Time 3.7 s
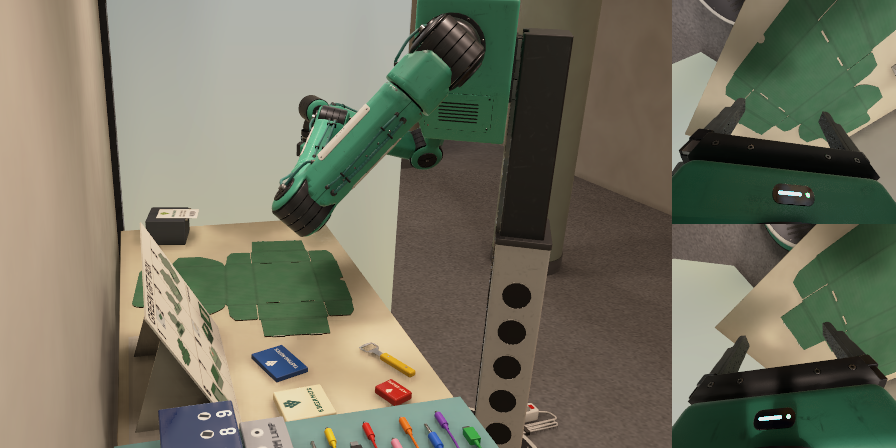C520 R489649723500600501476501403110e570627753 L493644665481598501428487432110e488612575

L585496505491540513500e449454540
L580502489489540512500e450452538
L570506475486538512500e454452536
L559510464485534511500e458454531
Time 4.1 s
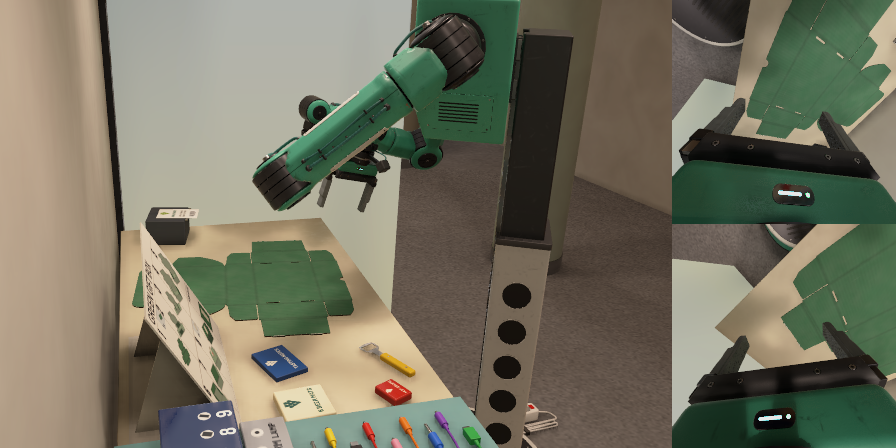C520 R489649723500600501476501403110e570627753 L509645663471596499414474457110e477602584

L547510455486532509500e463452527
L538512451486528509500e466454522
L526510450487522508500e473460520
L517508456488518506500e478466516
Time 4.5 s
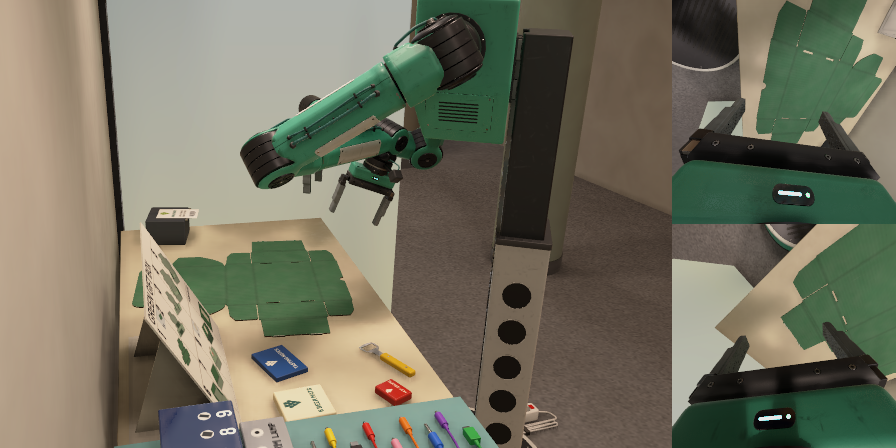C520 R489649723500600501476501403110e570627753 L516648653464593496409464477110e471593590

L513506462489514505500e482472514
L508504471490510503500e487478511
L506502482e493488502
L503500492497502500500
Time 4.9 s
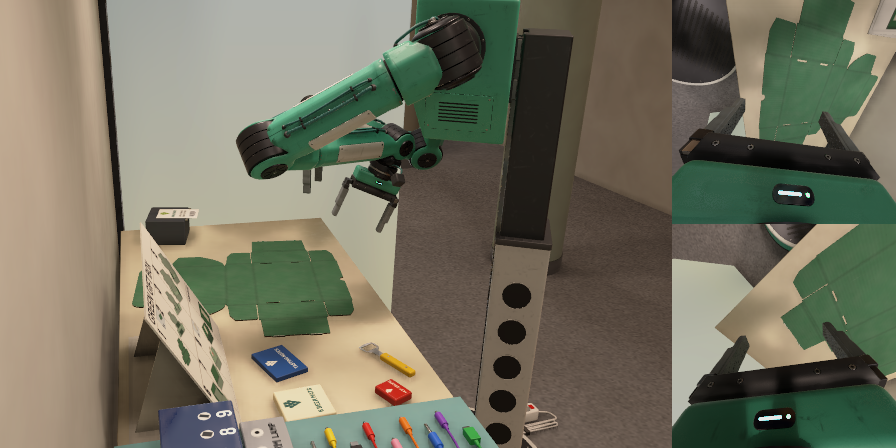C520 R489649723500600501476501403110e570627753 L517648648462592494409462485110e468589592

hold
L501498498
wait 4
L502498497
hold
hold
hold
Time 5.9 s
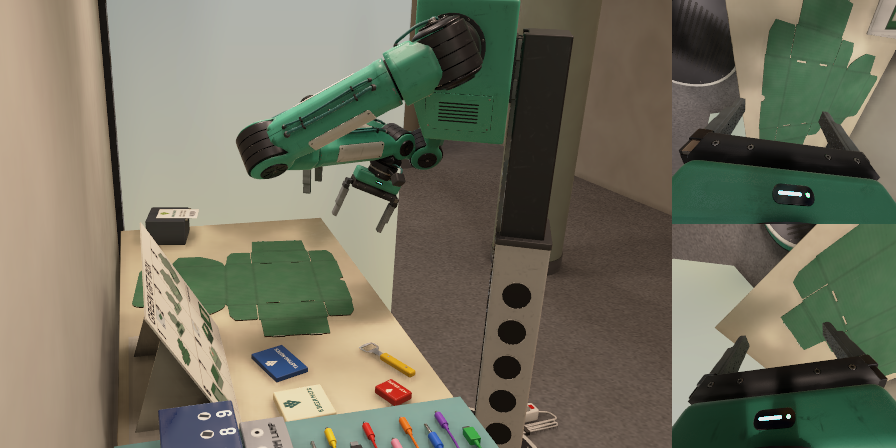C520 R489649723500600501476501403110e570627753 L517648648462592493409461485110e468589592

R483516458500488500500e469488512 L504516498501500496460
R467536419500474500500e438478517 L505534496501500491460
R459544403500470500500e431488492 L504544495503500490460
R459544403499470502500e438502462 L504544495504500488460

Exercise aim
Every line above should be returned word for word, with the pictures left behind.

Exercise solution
Time 3.7 s
C520 R489649723500600501476501403110e570627753 L493644665481598501428487432110e488612575

L585496505491540513500e449454540
L580502489489540512500e450452538
L570506475486538512500e454452536
L559510464485534511500e458454531
Time 4.1 s
C520 R489649723500600501476501403110e570627753 L509645663471596499414474457110e477602584

L547510455486532509500e463452527
L538512451486528509500e466454522
L526510450487522508500e473460520
L517508456488518506500e478466516
Time 4.5 s
C520 R489649723500600501476501403110e570627753 L516648653464593496409464477110e471593590

L513506462489514505500e482472514
L508504471490510503500e487478511
L506502482e493488502
L503500492497502500500
Time 4.9 s
C520 R489649723500600501476501403110e570627753 L517648648462592494409462485110e468589592

hold
L501498498
wait 4
L502498497
hold
hold
hold
Time 5.9 s
C520 R489649723500600501476501403110e570627753 L517648648462592493409461485110e468589592

R483516458500488500500e469488512 L504516498501500496460
R467536419500474500500e438478517 L505534496501500491460
R459544403500470500500e431488492 L504544495503500490460
R459544403499470502500e438502462 L504544495504500488460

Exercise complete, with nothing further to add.